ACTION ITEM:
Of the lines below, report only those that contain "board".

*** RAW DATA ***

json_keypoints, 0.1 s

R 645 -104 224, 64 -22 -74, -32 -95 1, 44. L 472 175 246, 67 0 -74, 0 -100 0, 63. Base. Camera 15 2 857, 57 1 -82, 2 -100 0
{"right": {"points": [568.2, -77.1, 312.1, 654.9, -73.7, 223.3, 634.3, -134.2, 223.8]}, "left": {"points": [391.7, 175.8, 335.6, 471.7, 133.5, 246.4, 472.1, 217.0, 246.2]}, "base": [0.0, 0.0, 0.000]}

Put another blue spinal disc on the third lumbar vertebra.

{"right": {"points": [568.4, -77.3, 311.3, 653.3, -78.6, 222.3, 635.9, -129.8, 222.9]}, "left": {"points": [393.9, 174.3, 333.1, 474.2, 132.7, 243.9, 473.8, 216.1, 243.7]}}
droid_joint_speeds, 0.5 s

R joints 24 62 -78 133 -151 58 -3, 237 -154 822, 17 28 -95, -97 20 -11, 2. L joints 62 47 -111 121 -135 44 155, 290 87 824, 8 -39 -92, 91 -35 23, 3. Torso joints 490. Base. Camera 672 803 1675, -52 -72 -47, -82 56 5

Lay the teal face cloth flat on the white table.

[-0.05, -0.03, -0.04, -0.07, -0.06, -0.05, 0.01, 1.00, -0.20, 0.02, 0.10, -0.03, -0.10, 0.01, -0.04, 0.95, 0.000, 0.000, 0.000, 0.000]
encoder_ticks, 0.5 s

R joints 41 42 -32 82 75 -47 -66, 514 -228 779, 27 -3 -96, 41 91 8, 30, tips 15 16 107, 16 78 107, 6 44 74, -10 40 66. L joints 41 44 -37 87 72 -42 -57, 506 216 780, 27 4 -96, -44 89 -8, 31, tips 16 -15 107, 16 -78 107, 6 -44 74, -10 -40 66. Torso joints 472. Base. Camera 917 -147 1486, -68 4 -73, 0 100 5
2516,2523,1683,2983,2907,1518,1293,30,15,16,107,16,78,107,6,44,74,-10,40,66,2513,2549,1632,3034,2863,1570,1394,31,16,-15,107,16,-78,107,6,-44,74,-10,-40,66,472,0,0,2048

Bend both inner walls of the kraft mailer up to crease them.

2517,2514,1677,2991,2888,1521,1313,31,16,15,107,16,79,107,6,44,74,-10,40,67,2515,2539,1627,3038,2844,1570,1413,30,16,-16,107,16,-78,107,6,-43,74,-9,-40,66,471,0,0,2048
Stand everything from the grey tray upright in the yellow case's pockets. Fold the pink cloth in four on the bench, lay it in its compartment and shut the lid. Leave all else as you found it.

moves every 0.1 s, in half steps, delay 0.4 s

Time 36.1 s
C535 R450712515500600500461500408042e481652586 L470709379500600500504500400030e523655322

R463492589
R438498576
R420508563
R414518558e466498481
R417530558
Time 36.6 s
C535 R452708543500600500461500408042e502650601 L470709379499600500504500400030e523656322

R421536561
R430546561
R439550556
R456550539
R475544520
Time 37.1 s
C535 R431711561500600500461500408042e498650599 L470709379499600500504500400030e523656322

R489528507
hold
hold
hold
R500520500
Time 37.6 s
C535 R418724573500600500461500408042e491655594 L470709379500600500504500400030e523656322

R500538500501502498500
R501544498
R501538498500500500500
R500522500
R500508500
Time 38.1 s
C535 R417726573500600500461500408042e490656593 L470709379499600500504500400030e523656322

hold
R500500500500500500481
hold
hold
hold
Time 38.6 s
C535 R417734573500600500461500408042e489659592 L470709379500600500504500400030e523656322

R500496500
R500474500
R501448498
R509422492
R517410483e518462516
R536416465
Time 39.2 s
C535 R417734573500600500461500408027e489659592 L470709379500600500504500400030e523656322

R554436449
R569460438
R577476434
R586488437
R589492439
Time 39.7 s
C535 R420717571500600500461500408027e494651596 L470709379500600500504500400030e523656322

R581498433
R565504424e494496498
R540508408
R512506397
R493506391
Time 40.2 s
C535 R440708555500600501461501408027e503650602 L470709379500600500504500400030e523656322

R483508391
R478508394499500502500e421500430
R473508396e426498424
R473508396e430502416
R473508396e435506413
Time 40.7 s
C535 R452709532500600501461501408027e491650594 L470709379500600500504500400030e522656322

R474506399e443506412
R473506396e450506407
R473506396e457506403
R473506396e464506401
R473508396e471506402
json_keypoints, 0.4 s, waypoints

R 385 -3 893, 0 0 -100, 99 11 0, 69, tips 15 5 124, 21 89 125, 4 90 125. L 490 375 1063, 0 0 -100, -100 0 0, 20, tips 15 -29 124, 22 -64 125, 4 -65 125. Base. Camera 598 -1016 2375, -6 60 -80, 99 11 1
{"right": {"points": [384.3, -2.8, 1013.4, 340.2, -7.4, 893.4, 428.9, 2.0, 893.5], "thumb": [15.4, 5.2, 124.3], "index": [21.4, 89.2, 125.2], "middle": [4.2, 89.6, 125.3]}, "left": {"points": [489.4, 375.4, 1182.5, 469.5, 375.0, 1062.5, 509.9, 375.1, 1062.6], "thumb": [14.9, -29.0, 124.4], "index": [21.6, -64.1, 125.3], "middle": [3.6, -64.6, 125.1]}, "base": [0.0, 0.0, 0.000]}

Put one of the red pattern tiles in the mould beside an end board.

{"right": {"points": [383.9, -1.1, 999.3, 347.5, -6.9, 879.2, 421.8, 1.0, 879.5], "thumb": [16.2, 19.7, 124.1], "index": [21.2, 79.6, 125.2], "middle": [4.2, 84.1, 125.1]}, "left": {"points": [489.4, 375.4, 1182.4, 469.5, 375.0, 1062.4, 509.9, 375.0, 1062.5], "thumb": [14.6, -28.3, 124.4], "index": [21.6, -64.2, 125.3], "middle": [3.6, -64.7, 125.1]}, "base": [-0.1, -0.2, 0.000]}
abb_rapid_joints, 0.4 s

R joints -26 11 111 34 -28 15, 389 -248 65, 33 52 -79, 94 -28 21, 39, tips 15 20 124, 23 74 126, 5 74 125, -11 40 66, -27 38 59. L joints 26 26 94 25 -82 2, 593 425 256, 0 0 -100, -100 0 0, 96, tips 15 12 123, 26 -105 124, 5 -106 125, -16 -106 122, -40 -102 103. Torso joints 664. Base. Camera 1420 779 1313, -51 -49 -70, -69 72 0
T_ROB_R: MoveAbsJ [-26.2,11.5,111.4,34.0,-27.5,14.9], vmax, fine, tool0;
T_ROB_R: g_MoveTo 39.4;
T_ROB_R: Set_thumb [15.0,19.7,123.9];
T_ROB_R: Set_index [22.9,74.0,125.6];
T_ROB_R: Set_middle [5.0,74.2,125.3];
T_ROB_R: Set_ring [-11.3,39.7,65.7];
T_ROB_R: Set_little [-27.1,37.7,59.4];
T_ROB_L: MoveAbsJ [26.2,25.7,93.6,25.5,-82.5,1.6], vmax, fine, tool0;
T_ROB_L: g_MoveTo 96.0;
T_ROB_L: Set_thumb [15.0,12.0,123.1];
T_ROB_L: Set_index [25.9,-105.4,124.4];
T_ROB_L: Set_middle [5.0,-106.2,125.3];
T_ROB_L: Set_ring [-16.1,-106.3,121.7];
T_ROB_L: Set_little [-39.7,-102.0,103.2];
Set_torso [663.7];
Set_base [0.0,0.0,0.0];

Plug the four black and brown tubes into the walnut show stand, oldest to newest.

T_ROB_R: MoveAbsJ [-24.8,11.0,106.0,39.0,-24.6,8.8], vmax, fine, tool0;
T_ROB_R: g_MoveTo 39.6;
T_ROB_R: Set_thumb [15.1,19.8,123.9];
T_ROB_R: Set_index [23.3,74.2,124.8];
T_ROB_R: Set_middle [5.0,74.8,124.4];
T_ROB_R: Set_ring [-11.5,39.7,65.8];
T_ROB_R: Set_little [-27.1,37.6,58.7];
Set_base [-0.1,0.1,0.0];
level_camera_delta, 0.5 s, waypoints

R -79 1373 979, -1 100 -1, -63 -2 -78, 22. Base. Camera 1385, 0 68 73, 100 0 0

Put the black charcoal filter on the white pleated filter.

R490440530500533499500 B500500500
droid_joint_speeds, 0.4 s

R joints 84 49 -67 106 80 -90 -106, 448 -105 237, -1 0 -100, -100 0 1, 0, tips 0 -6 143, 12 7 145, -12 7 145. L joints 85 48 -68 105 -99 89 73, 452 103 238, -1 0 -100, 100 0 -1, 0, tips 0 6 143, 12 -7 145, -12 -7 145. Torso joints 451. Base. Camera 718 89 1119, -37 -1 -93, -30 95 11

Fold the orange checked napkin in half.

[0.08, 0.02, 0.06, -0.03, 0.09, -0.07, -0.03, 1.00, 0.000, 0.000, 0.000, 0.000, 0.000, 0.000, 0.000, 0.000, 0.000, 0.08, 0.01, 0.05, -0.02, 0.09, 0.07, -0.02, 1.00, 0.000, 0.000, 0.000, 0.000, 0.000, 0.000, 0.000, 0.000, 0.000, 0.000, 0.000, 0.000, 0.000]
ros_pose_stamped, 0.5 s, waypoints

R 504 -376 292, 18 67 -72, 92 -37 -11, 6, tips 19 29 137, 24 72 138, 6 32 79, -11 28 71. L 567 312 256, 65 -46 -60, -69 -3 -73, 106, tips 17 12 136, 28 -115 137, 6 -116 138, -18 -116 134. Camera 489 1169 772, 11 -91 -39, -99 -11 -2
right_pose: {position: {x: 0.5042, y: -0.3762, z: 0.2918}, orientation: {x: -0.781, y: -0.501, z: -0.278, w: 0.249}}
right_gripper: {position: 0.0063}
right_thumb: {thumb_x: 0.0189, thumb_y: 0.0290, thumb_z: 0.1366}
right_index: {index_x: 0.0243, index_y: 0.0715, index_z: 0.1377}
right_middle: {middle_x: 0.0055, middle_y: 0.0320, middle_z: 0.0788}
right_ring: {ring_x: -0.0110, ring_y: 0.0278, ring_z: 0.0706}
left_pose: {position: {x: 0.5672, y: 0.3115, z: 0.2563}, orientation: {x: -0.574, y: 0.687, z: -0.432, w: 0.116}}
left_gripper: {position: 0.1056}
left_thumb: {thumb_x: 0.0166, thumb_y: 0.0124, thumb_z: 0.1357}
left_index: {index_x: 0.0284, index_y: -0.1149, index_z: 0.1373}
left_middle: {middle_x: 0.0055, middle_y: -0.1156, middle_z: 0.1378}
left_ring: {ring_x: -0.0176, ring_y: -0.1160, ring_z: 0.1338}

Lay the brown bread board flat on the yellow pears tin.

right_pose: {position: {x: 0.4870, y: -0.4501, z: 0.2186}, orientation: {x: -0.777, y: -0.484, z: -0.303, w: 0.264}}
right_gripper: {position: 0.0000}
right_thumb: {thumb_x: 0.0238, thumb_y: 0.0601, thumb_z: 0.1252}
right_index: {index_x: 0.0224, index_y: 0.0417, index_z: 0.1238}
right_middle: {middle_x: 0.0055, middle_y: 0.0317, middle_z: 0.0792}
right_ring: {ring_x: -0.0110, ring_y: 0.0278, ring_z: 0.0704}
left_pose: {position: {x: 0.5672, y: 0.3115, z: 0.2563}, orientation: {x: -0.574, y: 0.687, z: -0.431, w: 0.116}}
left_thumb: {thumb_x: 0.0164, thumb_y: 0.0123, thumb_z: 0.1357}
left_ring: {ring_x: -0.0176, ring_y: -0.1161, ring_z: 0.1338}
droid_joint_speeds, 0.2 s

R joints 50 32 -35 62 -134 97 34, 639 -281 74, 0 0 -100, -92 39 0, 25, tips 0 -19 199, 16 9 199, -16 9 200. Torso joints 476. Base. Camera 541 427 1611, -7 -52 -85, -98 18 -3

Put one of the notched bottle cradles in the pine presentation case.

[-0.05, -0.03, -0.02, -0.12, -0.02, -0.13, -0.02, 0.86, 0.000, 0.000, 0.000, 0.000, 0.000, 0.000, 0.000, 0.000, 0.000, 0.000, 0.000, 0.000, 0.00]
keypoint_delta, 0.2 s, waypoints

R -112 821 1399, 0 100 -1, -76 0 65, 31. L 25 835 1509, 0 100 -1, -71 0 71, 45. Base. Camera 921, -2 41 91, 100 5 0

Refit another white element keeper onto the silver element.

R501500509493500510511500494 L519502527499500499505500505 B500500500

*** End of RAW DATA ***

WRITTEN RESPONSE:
Put one of the red pattern tiles in the mould beside an end board.
Lay the brown bread board flat on the yellow pears tin.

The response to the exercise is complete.